Submarine Canyons:- Submarine canyons are deep gorges on the ocean floor. They are strikingly deep valleys with steep slopes that form long, conclave profiles. They occur around all the coasts of the world and are mainly restricted to the continental shelf, slope and rise.

SALINITY
It is defined as the total amount of solid material in gram contained in one    kilogram of sea water and is expressed as part per thousand. It is measured by electric salinity meter.

  • The average salinity in the oceans and sea is 35%. Very high salinity is recorded in inland seas and lakes. Lake Van in Turkey records the highest salinity.
  • The origin of salinity is attributed to erosion of earth’s crust by dissolving action of running water, produced by rain, river, constant washing of sea shore and agencies which causes erosion in the oceanic crust and volcanic ash which contains minerals like Calcium, Boron, Iodine etc.
  • Salinity is excessive in region of high temperature, strong winds and less rainy days. For example, it is comparatively lower in the equatorial region due to high relative humidity.
  • Influx of fresh water by river reduces the salinity and so there is less salinity near the months of rivers.
  • In spite of high temperature salinity is less in equatorial region because of high rainfall. Around the poles there is a belt of low salinity because of addition of fresh water in the form of iceberg and excessive snow falls.

HORIZONTAL DISTRIBUTION OF SALINITY

It decreases from Equator towards the Poles. In general there is low salinity in equatorial zone, high in tropical belt low in temperature zone and minimum in sub-polar zone.

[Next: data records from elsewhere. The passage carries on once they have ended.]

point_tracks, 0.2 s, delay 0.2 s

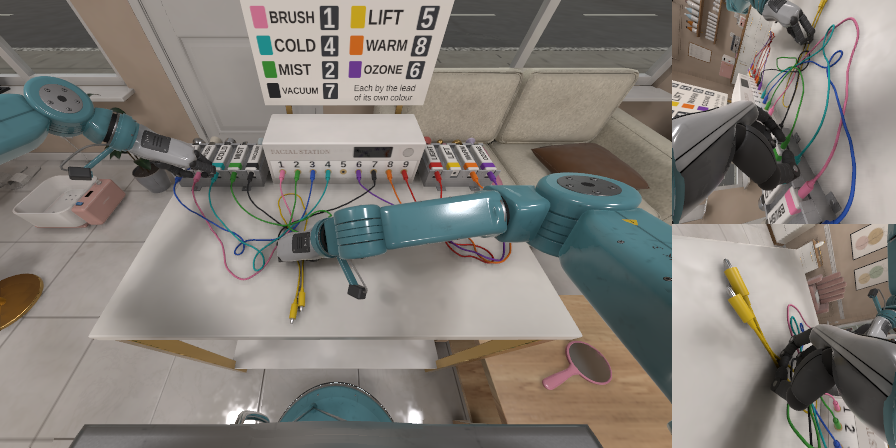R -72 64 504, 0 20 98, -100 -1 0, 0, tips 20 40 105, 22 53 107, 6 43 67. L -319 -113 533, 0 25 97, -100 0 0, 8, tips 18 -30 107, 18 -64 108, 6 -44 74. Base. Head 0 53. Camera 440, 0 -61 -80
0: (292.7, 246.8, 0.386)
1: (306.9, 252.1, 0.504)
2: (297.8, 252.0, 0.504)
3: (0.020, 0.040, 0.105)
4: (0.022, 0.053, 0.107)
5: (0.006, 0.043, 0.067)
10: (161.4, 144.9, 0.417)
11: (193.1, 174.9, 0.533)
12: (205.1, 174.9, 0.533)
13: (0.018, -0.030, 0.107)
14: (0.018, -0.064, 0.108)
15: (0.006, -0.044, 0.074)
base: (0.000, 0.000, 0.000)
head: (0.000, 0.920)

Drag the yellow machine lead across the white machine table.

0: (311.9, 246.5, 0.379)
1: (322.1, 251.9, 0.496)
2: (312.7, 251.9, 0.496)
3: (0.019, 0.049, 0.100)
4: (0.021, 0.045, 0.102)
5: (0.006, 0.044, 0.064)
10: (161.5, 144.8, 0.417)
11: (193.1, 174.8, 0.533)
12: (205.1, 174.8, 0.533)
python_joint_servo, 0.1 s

  • Amount of salinity varies from oceans to ocean, mainly due to supply of fresh water, rapidity of evaporation and water mixing tendency.
  • The greatest evaporation of salt is found in two areas which lie about the Tropic of Cancer and the Tropic of Capricorn from these regions the salinity decreases both onwards equator and the poles.
  • Salinity of the inland seas and lakes is very high because of the regular supply of salt by the rivers flowing into them and the evaporation makes continuously more and more saline.

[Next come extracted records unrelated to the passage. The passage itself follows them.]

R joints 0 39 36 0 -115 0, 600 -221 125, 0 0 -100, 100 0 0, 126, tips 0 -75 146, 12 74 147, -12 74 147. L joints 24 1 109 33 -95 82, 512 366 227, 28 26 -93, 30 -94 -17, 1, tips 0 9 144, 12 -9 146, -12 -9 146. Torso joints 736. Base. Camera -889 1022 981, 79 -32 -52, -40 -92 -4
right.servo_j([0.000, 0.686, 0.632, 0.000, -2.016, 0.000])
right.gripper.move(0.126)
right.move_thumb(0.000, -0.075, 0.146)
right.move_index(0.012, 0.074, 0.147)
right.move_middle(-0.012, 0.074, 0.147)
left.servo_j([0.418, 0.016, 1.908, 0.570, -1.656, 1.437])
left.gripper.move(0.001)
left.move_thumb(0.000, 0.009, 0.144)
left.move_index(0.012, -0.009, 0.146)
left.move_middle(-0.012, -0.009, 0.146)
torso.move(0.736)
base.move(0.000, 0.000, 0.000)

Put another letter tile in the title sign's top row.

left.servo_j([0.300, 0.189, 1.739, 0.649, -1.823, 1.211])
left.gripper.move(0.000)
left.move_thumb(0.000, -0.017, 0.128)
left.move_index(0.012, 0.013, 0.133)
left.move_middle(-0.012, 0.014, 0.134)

VERTICAL DISTRIBUTION OF SALINITY

Salinity of ocean decreases of increases towards the bottom according to the nature of the water mass.

  • In high latitude salinity increases with depth due to dense water found at the    bottom. In the middle latitude salinity increases with the depth up to 366 metres and then it starts decreasing..
  • At equator surface salinity is low but just below it greater salinity is found which again decreases at the bottom due to presence of cold water mass.